How to spot public S3 buckets

Question

I'm trying to list all the buckets with some kind of public access in an account.

The question is: is my rationale correct?

1. I first checked buckets' access block configuration:

filtered_buckets = list(filter(lambda item: not list_in_list(exceptions, item['Name']), buckets))
public_buckets = []
public_acl_indicator = ['http://acs.amazonaws.com/groups/global/AllUsers','http://acs.amazonaws.com/groups/global/AuthenticatedUsers']
permissions_to_check = ['READ', 'WRITE']

def check_bucket_access_block():
    for bucket in filtered_buckets:
        try:
            response = s3client.get_public_access_block(Bucket=bucket['Name'])
            for key, value in response['PublicAccessBlockConfiguration'].items():
                logger.info('Bucket: {}, {}: {}'.format(bucket['Name'], key, value))
                if not response['PublicAccessBlockConfiguration']['BlockPublicAcls'] and not response['PublicAccessBlockConfiguration']['BlockPublicPolicy'] and bucket['Name'] not in public_buckets:
                    public_buckets.append(bucket['Name'])
        except botocore.exceptions.ClientError as e:
            if e.response['Error']['Code'] == 'NoSuchPublicAccessBlockConfiguration':
                logger.info("Bucket: {} has no Public Access Block Configuration".format(bucket['Name']))
            else:
                logger.info("unexpected error: %s" % (e.response))

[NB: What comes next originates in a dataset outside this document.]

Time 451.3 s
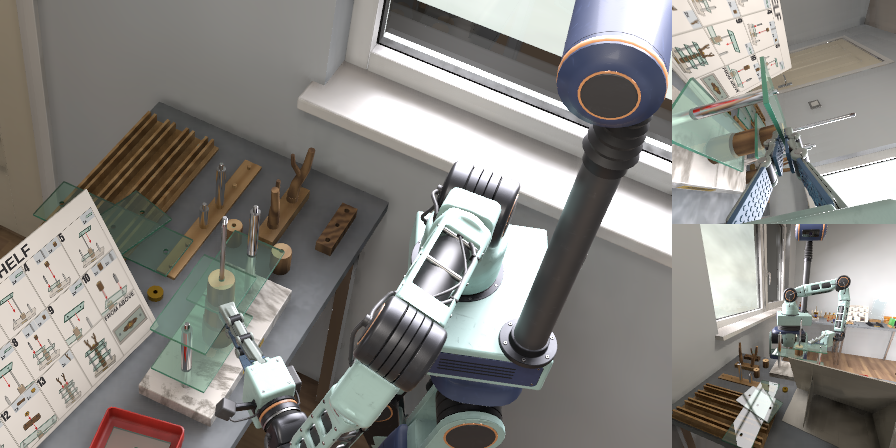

If any bucket is set to False on both BlockPublicAcls and BlockPublicPolicy, then it IS public. No matter how they configured on Policies and ACLs(correct?).

2. Then, I proceed to check the buckets' policy status:

 def check_bucket_status():
    try:
        for bucket in filtered_buckets:
            response = s3client.get_bucket_policy_status(Bucket=bucket['Name'])['PolicyStatus']['IsPublic']
            logger.info('Bucket Name: {}, Public: {}'.format(bucket['Name'], response))
            if response == True and bucket['Name'] not in public_buckets:
                public_buckets.append(bucket['Name'])
    except botocore.exceptions.ClientError as e:
        logger.info("unexpected error: %s" % (e.response))

If a bucket returns true for isPublic, then it IS public. No matter the previous function result.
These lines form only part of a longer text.